Firewall Wizards mailing list archives
Re: Fw: cisco pix does not log traffic targetted to itself?
From: Brian Ford <brford () cisco com>
Date: Tue, 14 Jan 2003 09:40:35 -0500
Kevin,Maybe I misread the follow up to your original. What version of PIX OS are you using?
You can have one inside interface and one outside interface. The inside is always security level 100. the outside is security level 0. Think of it as "I trust the inside 100%" and "I trust the outside 0%".
You can have additional interfaces in many models and these additional interfaces can have the same security level. Say you create DMZ-In and DMZ_Out; and you set both to a security level of 50. In this configuration DMZ_In and DMZ_Out will not pass traffic to one another directly. No matter what ACLS or route you have set up in the PIX. You can make them pass traffic but that traffic would need to leave the PIX and get routed back via an external router.
Setting up additional interfaces (other than inside and outside) to the same security level is supported by TAC. Dave Chapman ()author of the book your referenced) may have been mistaken there.

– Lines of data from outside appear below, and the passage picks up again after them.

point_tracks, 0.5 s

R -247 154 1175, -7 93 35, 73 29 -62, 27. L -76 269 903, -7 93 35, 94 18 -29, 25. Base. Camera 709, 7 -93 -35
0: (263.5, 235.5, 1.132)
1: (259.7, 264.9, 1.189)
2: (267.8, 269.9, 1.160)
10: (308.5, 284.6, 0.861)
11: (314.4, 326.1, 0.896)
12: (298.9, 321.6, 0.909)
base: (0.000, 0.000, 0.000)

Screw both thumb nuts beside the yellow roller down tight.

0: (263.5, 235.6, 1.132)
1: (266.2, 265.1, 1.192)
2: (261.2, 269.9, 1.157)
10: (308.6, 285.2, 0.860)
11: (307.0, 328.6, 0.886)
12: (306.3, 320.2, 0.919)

The PIX will log traffic all traffic by default sent to the outside interface. Check your log level. The packets get dropped and the PIX issues a log message that a non-IPSec packet was received on the interface. Packets that the PIX processes (i.e. IPSec connections) are also logged.
Are you trying to log traffic that is sent to the inside interface? In order to do that your would need to violate a security policy. Then that would be logged.

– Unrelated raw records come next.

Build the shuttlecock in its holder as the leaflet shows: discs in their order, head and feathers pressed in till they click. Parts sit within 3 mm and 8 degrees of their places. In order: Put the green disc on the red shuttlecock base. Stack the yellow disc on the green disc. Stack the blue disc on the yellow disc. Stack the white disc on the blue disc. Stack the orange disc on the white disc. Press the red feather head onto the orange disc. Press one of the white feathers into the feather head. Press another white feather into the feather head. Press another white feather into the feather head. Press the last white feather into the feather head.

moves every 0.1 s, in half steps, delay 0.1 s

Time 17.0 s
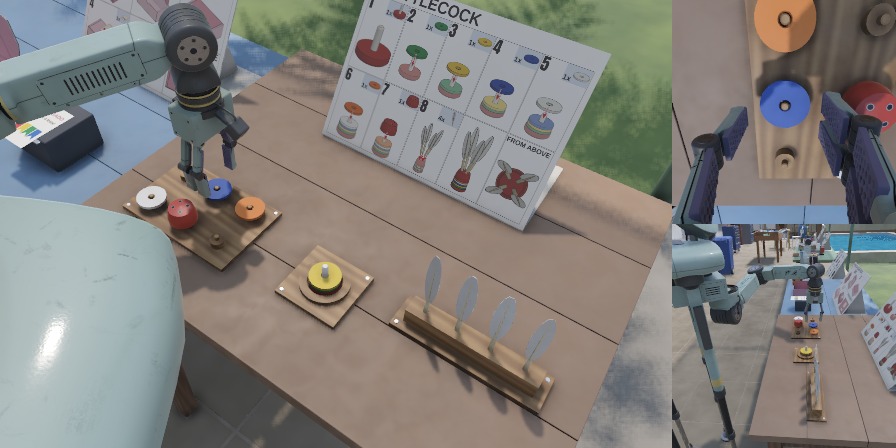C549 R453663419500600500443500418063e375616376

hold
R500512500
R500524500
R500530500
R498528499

A trick I sometimes use to log everything is to create an ACL that permits the types of traffic that I allow through and denies other stuff (rather than a list that contains just deny statements). The PIX will log all ACLs that execute.
Hope this helps. Liberty for All, Brian At 05:12 PM 1/13/2003 -0800, Kevin Steves wrote:
On Mon, Jan 13, 2003 at 07:25:25AM -0500, Brian Ford wrote: > > i'm told you can assign > >multiple interfaces the same security level > > No. i did find the source of that information, and it was something i had read. in "cisco secure pix firewalls" pg. 55 it says: "While it is possible to configure two or more interfaces with the same ASA Security Level, it is not a TAC-supported configuration". > Regarding the original question: Sure it does. the original question concerned traffic to self, and my testing shows: no, all traffic to the pix itself that is dropped is not logged. simple test, telnet to port 81 on the outside IP (assuming no static). i don't see a log entry. > And there is a "deny all" at the end of an ACL in PIX (just like in IOS). yes, but does an access list for traffic to self apply? even with: access-list outside-in deny ip any any access-group outside-in in interface outside i can ping outside unless i do: icmp deny any outside
Brian Ford Consulting Engineer, Security & Integrity Specialist Office of Strategic Technology Planning Cisco Systems Inc. http://wwwin.cisco.com/corpdev/ _______________________________________________ firewall-wizards mailing list firewall-wizards () honor icsalabs com http://honor.icsalabs.com/mailman/listinfo/firewall-wizards
Current thread:
- Re: Fw: cisco pix does not log traffic targetted to itself? Brian Ford (Jan 13)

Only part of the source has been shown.